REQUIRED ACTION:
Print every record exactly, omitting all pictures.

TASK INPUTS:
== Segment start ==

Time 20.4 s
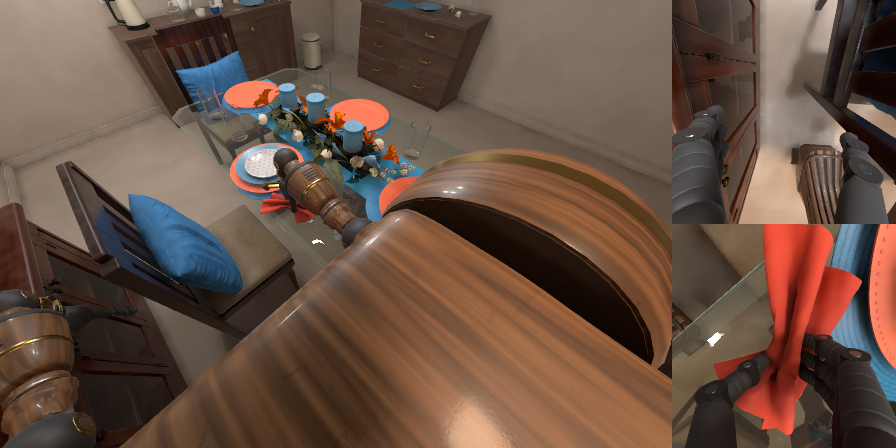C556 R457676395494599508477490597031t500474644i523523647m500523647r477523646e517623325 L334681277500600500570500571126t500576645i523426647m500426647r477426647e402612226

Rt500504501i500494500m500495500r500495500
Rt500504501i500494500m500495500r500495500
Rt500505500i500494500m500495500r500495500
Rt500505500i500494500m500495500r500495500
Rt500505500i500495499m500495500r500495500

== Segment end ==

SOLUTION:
Time 20.4 s
C556 R457676395494599508477490597031t500474644i523523647m500523647r477523646e517623325 L334681277500600500570500571126t500576645i523426647m500426647r477426647e402612226

Rt500504501i500494500m500495500r500495500
Rt500504501i500494500m500495500r500495500
Rt500505500i500494500m500495500r500495500
Rt500505500i500494500m500495500r500495500
Rt500505500i500495499m500495500r500495500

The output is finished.